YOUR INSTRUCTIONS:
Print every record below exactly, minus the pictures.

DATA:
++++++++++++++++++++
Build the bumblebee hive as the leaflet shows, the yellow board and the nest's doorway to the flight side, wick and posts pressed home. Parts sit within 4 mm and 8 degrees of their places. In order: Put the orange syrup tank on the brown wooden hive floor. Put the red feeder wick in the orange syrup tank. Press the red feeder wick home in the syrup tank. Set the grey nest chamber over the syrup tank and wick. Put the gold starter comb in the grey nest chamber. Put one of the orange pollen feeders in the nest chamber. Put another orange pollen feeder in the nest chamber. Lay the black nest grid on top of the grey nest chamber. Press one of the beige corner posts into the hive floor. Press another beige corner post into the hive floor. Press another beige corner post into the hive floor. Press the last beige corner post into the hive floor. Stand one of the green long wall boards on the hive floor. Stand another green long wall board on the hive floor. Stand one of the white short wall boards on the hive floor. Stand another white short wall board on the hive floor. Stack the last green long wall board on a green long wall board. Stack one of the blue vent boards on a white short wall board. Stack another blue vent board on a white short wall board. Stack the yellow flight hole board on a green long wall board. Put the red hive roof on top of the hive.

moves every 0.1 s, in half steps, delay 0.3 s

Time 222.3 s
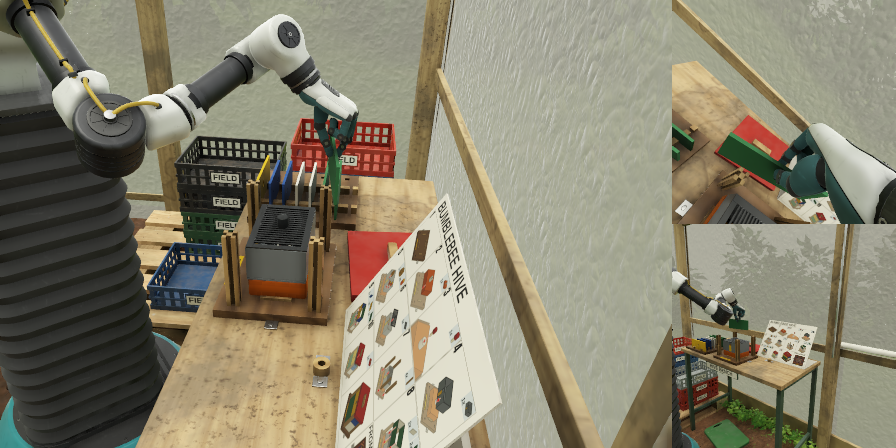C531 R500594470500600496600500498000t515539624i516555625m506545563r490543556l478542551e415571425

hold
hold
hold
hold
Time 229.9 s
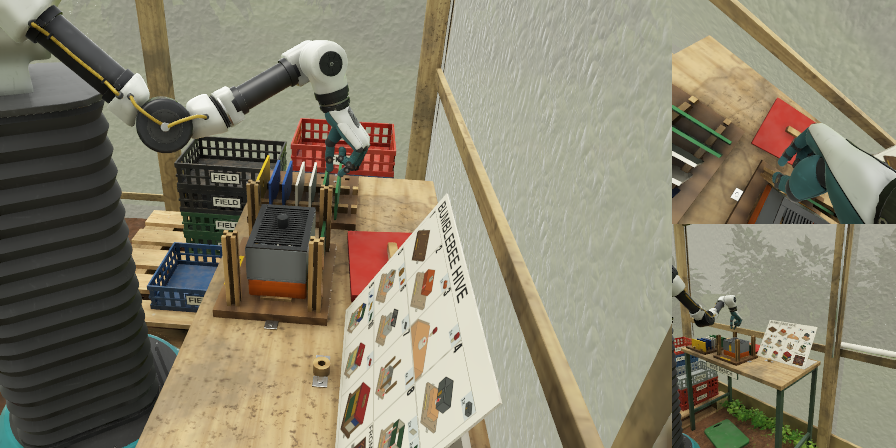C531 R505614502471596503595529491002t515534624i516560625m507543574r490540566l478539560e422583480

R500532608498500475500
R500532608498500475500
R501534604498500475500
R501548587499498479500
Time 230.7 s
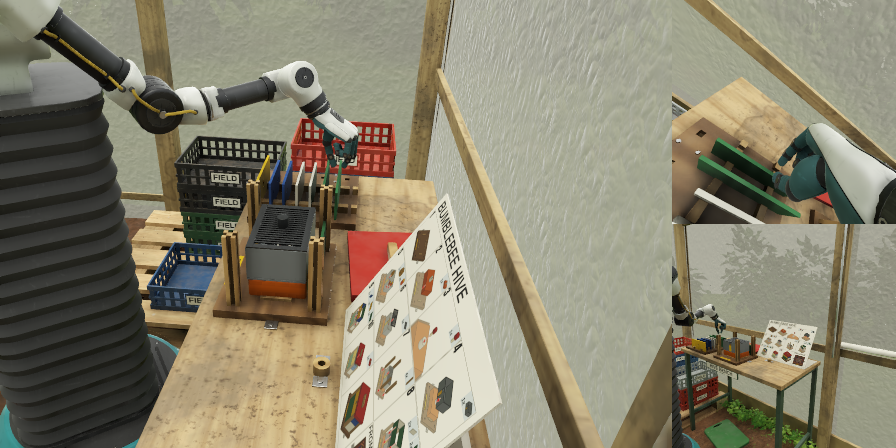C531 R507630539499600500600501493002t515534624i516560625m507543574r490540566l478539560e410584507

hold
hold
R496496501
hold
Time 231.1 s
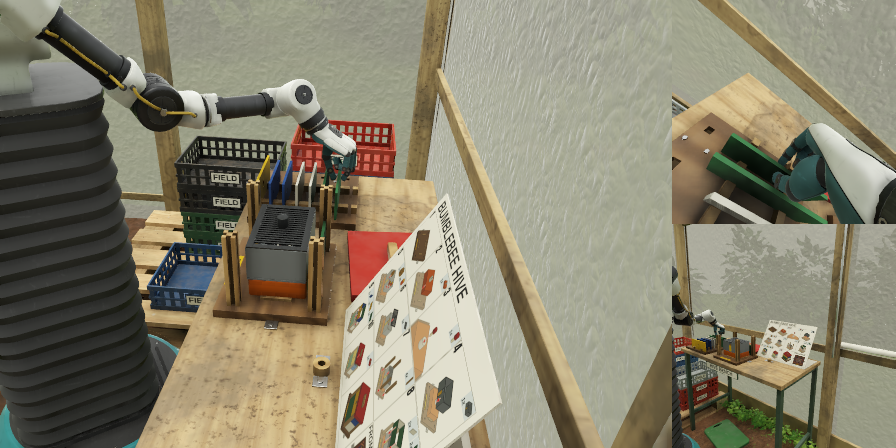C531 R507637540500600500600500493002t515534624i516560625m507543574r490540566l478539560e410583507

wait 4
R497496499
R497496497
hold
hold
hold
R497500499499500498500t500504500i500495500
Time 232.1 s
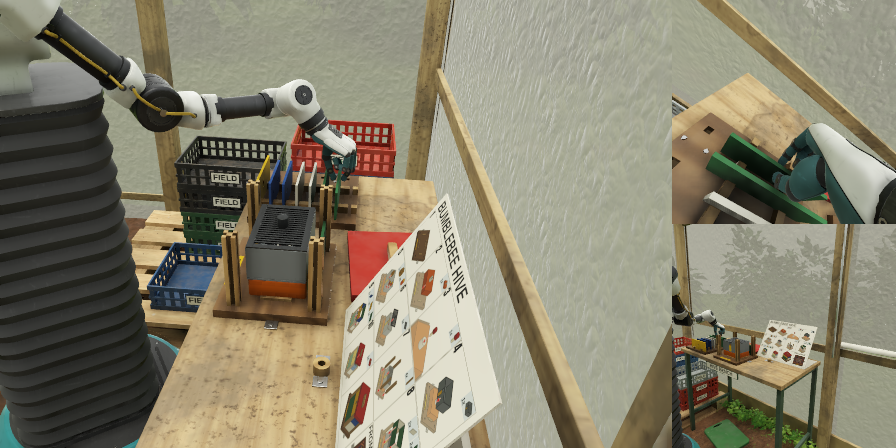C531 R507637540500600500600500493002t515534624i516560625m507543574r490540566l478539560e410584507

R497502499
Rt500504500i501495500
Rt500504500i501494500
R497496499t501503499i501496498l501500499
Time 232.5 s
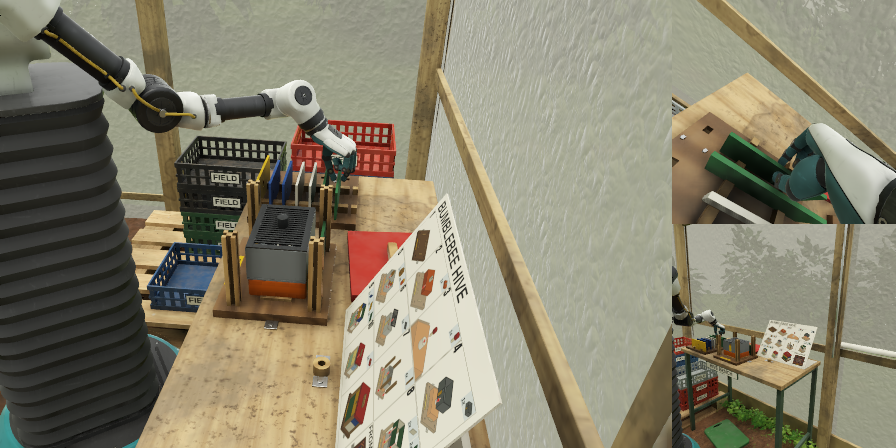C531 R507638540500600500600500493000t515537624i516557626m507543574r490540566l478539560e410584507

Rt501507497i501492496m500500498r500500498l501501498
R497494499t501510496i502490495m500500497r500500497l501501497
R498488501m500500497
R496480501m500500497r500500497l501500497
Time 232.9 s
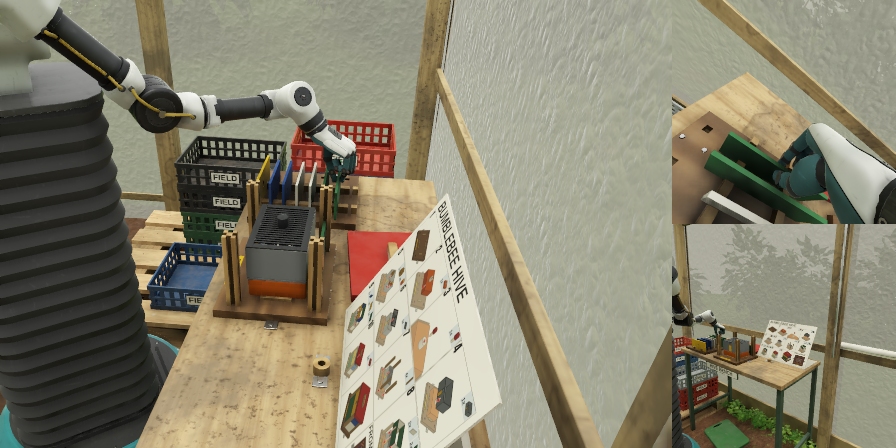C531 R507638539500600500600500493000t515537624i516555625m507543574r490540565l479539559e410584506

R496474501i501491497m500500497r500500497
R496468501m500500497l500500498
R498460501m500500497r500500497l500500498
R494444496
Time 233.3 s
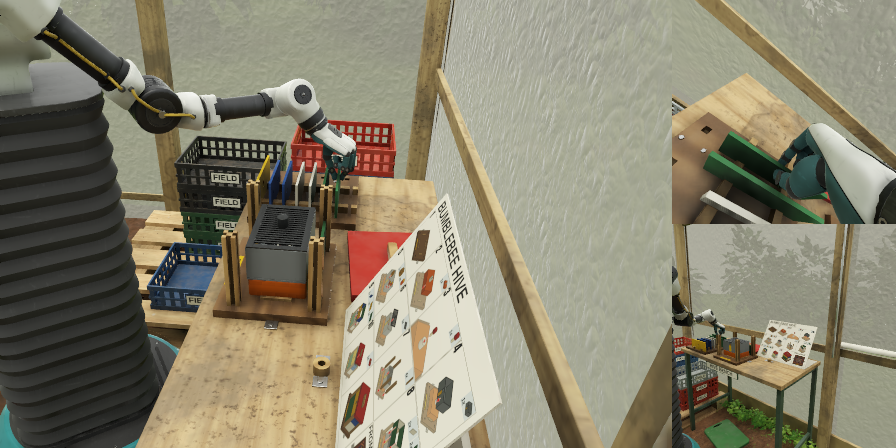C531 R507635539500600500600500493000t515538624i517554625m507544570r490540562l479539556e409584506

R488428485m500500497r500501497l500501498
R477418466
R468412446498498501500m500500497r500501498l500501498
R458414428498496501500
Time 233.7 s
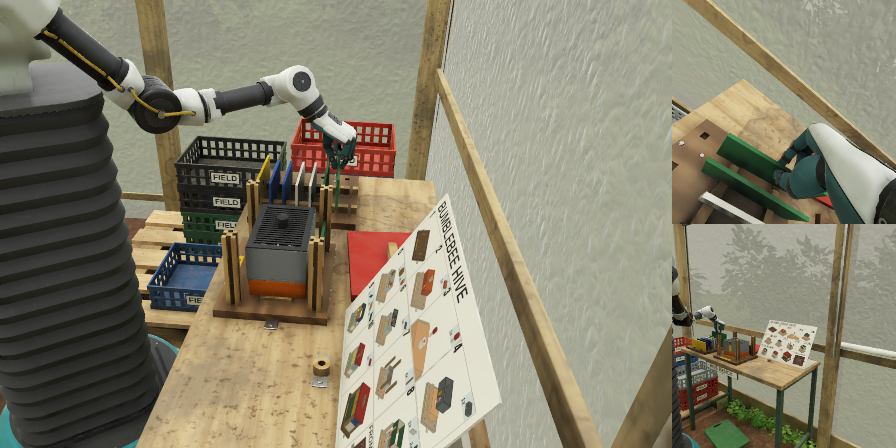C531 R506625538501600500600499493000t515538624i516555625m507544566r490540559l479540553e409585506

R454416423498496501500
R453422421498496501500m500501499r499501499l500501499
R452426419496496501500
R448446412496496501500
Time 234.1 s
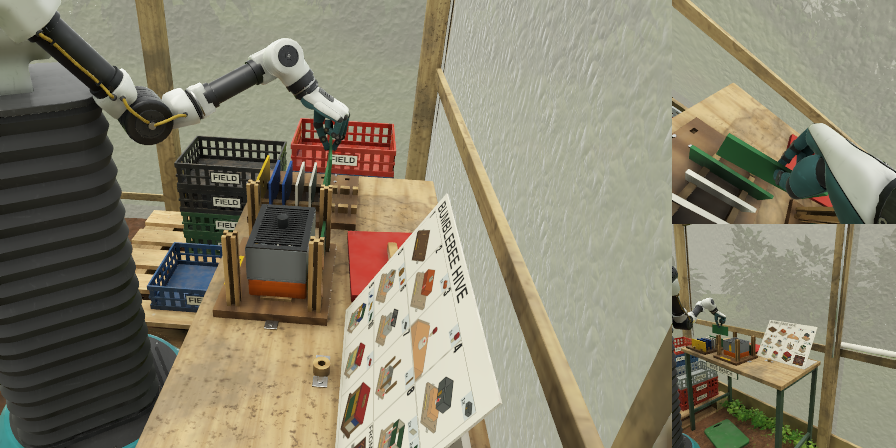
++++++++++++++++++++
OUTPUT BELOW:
Build the bumblebee hive as the leaflet shows, the yellow board and the nest's doorway to the flight side, wick and posts pressed home. Parts sit within 4 mm and 8 degrees of their places. In order: Put the orange syrup tank on the brown wooden hive floor. Put the red feeder wick in the orange syrup tank. Press the red feeder wick home in the syrup tank. Set the grey nest chamber over the syrup tank and wick. Put the gold starter comb in the grey nest chamber. Put one of the orange pollen feeders in the nest chamber. Put another orange pollen feeder in the nest chamber. Lay the black nest grid on top of the grey nest chamber. Press one of the beige corner posts into the hive floor. Press another beige corner post into the hive floor. Press another beige corner post into the hive floor. Press the last beige corner post into the hive floor. Stand one of the green long wall boards on the hive floor. Stand another green long wall board on the hive floor. Stand one of the white short wall boards on the hive floor. Stand another white short wall board on the hive floor. Stack the last green long wall board on a green long wall board. Stack one of the blue vent boards on a white short wall board. Stack another blue vent board on a white short wall board. Stack the yellow flight hole board on a green long wall board. Put the red hive roof on top of the hive.

moves every 0.1 s, in half steps, delay 0.3 s

Time 222.3 s
C531 R500594470500600496600500498000t515539624i516555625m506545563r490543556l478542551e415571425

hold
hold
hold
hold
Time 229.9 s
C531 R505614502471596503595529491002t515534624i516560625m507543574r490540566l478539560e422583480

R500532608498500475500
R500532608498500475500
R501534604498500475500
R501548587499498479500
Time 230.7 s
C531 R507630539499600500600501493002t515534624i516560625m507543574r490540566l478539560e410584507

hold
hold
R496496501
hold
Time 231.1 s
C531 R507637540500600500600500493002t515534624i516560625m507543574r490540566l478539560e410583507

wait 4
R497496499
R497496497
hold
hold
hold
R497500499499500498500t500504500i500495500
Time 232.1 s
C531 R507637540500600500600500493002t515534624i516560625m507543574r490540566l478539560e410584507

R497502499
Rt500504500i501495500
Rt500504500i501494500
R497496499t501503499i501496498l501500499
Time 232.5 s
C531 R507638540500600500600500493000t515537624i516557626m507543574r490540566l478539560e410584507

Rt501507497i501492496m500500498r500500498l501501498
R497494499t501510496i502490495m500500497r500500497l501501497
R498488501m500500497
R496480501m500500497r500500497l501500497
Time 232.9 s
C531 R507638539500600500600500493000t515537624i516555625m507543574r490540565l479539559e410584506

R496474501i501491497m500500497r500500497
R496468501m500500497l500500498
R498460501m500500497r500500497l500500498
R494444496
Time 233.3 s
C531 R507635539500600500600500493000t515538624i517554625m507544570r490540562l479539556e409584506

R488428485m500500497r500501497l500501498
R477418466
R468412446498498501500m500500497r500501498l500501498
R458414428498496501500
Time 233.7 s
C531 R506625538501600500600499493000t515538624i516555625m507544566r490540559l479540553e409585506

R454416423498496501500
R453422421498496501500m500501499r499501499l500501499
R452426419496496501500
R448446412496496501500
Time 234.1 s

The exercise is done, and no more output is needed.